OnePlus OxygenOS & HydrogenOS Will Continue To Coexist

By on Sep 30, 2016 in Mobile Design | 0 comments

As recent history lets us know, the original OnePlus One was initially powered by CyanogenMod 11S in collaboration with Cyanogen Inc. but eventually OnePlus decided to switch gears and develop its own in-house mobile operating system for future models. In fact, OnePlus has developed two versions of Android for different markets, and while most OnePlus owners around the world have experienced their devices running OxygenOS, customers in China have been treated with HydrogenOS: a custom version of Android with a heavily modified user interface. Now, earlier this month OnePlus confirmed that its two ongoing Android platforms will merge in order to bring OS update release timeframes closer, and since then many OnePlus customers have been wondering if the company will maintain a user interface closer to stock Android, or adopt the ways of HydrogenOS entirely.

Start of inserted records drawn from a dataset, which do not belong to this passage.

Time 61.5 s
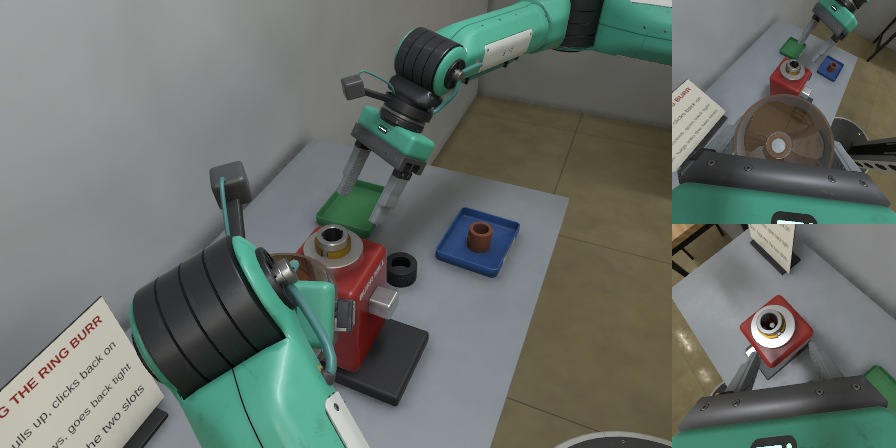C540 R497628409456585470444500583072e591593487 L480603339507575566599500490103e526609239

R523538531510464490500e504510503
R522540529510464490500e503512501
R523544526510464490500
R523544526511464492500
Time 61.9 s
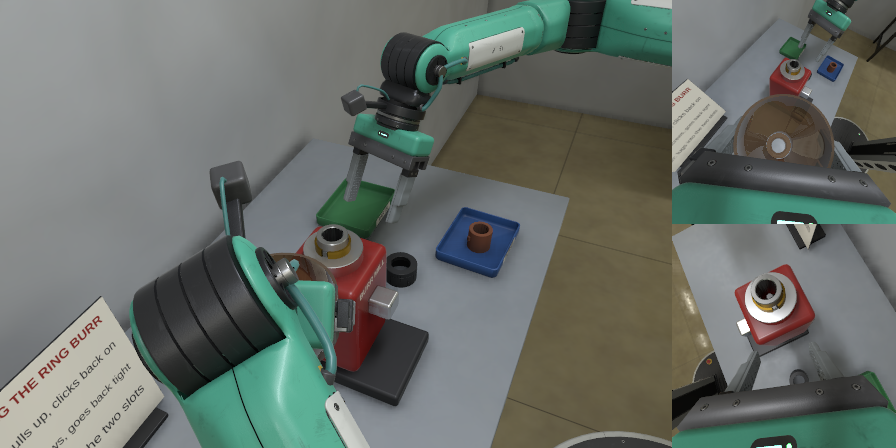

The answer to these questions was provided by OnePlus in a recent Reddit AMA (Ask-Me-Anything) which clarified the company’s plans for its custom operating systems. Specifically, the merger of OxygenOS and HydrogenOS will not result in a single operating system across all OnePlus devices, but instead, the company will keep both versions separate, at least as far as appearances are concerned. This means that although the company will continue to merge the backend of the two operating systems, the overall look and feel of OxygenOS and HydrogenOS will remain different. According to OnePlus “We[‘ve] combined platform, system and framework already. Application layer is separated. So, global users will still have the Oxygen experience and users in China will have Hydrogen experience.”

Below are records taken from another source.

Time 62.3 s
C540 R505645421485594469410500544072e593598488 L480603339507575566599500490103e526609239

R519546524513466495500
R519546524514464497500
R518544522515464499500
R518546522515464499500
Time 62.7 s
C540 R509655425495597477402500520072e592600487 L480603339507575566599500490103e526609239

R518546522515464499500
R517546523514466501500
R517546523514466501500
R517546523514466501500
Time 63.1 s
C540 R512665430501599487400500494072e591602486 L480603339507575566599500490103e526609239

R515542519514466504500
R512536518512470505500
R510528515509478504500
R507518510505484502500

In other words, the goal of merging the backend of the two operating systems is to allow the company to bring software updates to both platforms sooner and roughly at the same time, and continue to support the two OS versions on a plain field. However, it appears that these changes will not affect the design philosophies behind the user interface of each OS version, so we can expect OxygenOS to continue and offer a near-stock Android experience sprinkled with useful custom additions and features from OnePlus. On the other hand, HydrogenOS will probably remain a more heavily-modified version of Android, at least on the face of it, and will continue to appeal to the Chinese market.